Rabbi Laurie Zimmerman’s Five [Kaplanian?] Goals of Jewish Education in the 21st Century:

  1. Concrete and creative approaches for living a meaningful Jewish life when families are pulled in so many directions by extracurricular activities and other priorities.
  2. A sense of spirituality and a framework of Jewish ethics to help our children and teenagers navigate the complex issues of growing up in the 21st century.
  3. Experimentation and innovation of Jewish life so that it is accessible enough for marginalized Jews but compelling enough for Jews who are long-time members of our communities.
  4. Models for creating truly inclusive Jewish communities that honor the experiences of diverse Jews with a range of needs.
  5. Curricular ideas that address important issues in our students’ generation such as white supremacy, the Israeli-Palestinian conflict, and climate change and provide thoughtful approaches to incorporating Jewish texts, critical thinking, and active learning exercises into our schools.

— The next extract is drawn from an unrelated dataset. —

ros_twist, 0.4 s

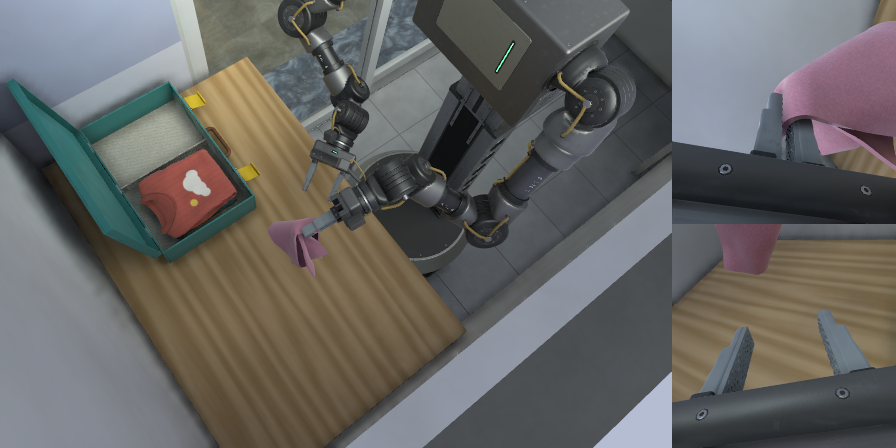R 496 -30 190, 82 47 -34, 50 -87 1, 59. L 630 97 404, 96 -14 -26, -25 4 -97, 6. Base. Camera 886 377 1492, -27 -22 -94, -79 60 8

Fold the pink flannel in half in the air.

Rabbi Toba Spitzer’s Five [Kaplanian?] Goals of Jewish Education in the 21st Century:

  1. Have an awareness of the great diversity and richness of Jewish cultures, including languages, cuisines, religious traditions, historical experiences, and more. This would include not privileging Hebrew as “the” Jewish language (see below for its necessity in religious life), but familiarizing our people with the many expressions of Jewish culture in Yiddish, Ladino, English, etc.
  2. Give our children and adults the tools they need to participate in Jewish religious life, including some knowledge of Hebrew, ability to engage with Biblical and rabbinic texts in translation, and a sense of the great variety of Jewish traditions and of Judaism as an “evolving religious civilization” of which they are an active part.
  3. Foster the spiritual resilience of kids and adults through teaching Jewish spiritual practices that will enlarge our capacities for patience, generosity, equanimity, endurance of the difficult, joy, and more.
  4. Equip Jewish children and adults with Jewish language and conceptual frames to address the pressing needs of our time – including racism, climate change, vast income inequality, changing concepts of sexuality and gender, and the overall degradation of human communication and community.
  5. Equip our kids and adults with an ability to wrestle with the existential challenges to Jewish individual and communal identity that have arisen from the success of the Zionist project and the attending moral dilemmas that have ensued in the decades since.  Foster new conversations about Israel to overcome the crippling divisions in our community and to enable new kinds of thinking about Jewish identity both in America and in Israel. [This is my take on the third point in the Neshama section of the 21st Century Kaplanian Vision of Jewish education: “Thirdly, any effective Jewish education needs to be in constant dialogue with the emerging ethical and spiritual challenges of the present moment.”]

Questions to Consider

  1. Which of these formulations is most useful for:
    • A teacher
    • An education director
    • A parent
    • A rabbi
  2. What do you see as the primary virtue of each of the three formulations?
  3. What is captured in one particular set of goals that might be missed in the others?
  4. Which set of goals is closest to your own view?
  5. What do you think best explains the differences between the three sets of goals?
    • Times have changed
    • Our language has changed
    • Kaplan’s formulation was appropriate for 1934; the other two for today
    • Something else: _________________
  6. If you were creating your own list of five goals of Jewish education today, which of Rabbi Kaplan’s goals, Rabbi Zimmerman’s goals, and/or Rabbi Spitzer’s goals would you definitely want to include?
  7. If you were creating your own list of five goals of Jewish education today, what goals would you include that are not captured in any of these examples?